Déjà Thomas Paine, à la fin de son livre sur les Droits de l’Homme, avait annoncé toute une germination d’idées de liberté.

« L’homme, dit-il, qui, à la fin de l’hiver, a cueilli une branche dans la forêt et sur cette branche constate un bourgeon prêt à s’ouvrir, doit bien s’imaginer que sur toutes les autres branches d’autres bourgeons aussi sont près d’éclore. Ainsi les pensées nouvelles qui s’éveillent en l’un de nous sont le signe que des pensées analogues commencent à s’ouvrir en beaucoup d’esprits. »

Mais c’étaient là des conjectures bien incertaines, car la végétation des idées n’obéit pas à des lois de simultanéité, à des crises de saison comme la végétation naturelle, et dans la grande forêt humaine, remuée par les souffles nouveaux, l’éclosion de quelques bourgeons est parfois singulièrement hâtive, et devance de loin le travail des sèves et des esprits. Godwin, dans le chapitre 1er du 4e livre de Enquiry concerning political justice, rédigé de 1791 à 1793, dit ceci :

« Rien n’est plus facile, pour un homme d’un tempérament un peu vif, que de s’exagérer à lui-même la force de son parti. Il n’a peut-être de relations qu’avec des hommes qui pensent comme lui, et un tout petit nombre d’individus lui paraît être le monde entier. Demandez à des hommes de tempéraments différents et d’habitudes de vie différentes combien il y a, à cette heure, de républicains en Écosse et en Angleterre, et vous vous heurterez immédiatement aux réponses les plus contradictoires. »

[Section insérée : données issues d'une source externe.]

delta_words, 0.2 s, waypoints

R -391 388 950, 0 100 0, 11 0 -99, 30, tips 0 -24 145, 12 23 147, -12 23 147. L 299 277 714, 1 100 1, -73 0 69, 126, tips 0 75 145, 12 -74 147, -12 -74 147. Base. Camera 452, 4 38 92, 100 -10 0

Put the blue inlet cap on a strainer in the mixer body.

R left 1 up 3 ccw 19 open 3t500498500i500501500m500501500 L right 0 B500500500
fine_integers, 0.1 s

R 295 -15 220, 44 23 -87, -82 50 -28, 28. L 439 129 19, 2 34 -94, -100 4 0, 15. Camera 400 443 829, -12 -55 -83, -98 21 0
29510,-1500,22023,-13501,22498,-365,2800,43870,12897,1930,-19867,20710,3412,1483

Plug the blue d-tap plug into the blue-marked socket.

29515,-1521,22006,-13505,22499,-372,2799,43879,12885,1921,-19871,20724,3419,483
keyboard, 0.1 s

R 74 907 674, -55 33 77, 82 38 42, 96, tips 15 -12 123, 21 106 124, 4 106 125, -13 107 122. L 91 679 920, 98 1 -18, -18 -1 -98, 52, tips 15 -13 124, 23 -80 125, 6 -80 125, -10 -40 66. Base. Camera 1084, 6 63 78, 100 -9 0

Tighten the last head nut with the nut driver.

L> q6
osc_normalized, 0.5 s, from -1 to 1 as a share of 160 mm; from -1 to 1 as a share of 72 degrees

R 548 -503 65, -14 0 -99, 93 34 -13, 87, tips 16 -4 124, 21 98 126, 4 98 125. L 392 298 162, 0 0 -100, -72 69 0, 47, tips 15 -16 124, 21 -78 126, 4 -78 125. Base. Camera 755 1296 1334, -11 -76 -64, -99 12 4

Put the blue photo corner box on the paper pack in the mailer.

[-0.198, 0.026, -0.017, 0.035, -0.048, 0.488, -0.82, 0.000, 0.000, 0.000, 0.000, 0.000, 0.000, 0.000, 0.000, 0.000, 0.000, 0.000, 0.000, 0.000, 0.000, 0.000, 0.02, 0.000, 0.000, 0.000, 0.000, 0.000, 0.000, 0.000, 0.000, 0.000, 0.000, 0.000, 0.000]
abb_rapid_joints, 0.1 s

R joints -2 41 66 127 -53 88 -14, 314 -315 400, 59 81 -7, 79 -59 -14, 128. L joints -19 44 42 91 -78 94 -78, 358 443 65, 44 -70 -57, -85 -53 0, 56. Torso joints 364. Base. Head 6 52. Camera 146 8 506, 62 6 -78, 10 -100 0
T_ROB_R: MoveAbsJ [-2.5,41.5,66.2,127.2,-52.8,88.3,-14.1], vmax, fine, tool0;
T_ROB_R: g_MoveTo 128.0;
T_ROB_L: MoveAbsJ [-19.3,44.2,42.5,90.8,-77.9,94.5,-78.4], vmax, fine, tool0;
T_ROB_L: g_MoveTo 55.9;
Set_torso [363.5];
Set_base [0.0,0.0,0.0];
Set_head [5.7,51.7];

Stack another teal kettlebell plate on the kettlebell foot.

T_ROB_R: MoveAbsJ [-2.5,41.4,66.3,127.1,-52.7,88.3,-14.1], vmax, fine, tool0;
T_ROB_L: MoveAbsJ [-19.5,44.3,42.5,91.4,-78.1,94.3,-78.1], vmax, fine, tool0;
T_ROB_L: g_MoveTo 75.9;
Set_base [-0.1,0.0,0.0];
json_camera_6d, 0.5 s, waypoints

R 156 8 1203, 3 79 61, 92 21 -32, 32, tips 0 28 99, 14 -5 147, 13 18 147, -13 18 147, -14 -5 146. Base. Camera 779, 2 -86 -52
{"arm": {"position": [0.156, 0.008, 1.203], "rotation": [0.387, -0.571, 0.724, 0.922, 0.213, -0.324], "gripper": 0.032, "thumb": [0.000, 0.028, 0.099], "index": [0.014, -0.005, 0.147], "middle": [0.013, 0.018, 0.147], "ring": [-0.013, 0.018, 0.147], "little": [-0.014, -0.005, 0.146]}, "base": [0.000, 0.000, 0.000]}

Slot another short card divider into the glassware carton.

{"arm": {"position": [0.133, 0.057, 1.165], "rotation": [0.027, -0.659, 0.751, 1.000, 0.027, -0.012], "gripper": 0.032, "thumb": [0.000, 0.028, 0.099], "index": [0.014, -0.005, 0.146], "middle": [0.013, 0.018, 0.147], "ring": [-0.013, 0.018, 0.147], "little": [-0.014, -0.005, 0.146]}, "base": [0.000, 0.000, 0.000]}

Combien de républicains ? Il suffisait qu’on pût se poser cette question pour être sûr qu’il y avait dans l’esprit anglais une grande agitation et un grand trouble. Dans les commencements de 1792 se manifestaient partout des forces d’opposition. Les Sociétés politiques pullulèrent dans tout le royaume. Le cordonnier Thomas Hardy, Écossais de naissance, établi à Londres, fondait, le 25 janvier, la Société des Correspondants de Londres, divisée en sections de quarante-cinq membres, et étendant ses rameaux dans tout le pays. Au dire de Hardy, elle comptait à la fin de l’année vingt mille membres, « nombre qui dépasse de beaucoup le corps entier d’électeurs dont dépend une majorité à la Chambre des Communes ».

Mais à ces mouvements de réforme s’opposaient des forces de résistance et de conservation formidables. Quelque oligarchique que fût la Chambre des communes, elle eût cédé, au moins en partie, aux forces de démocratie et de progrès si celles-ci avaient été dominantes.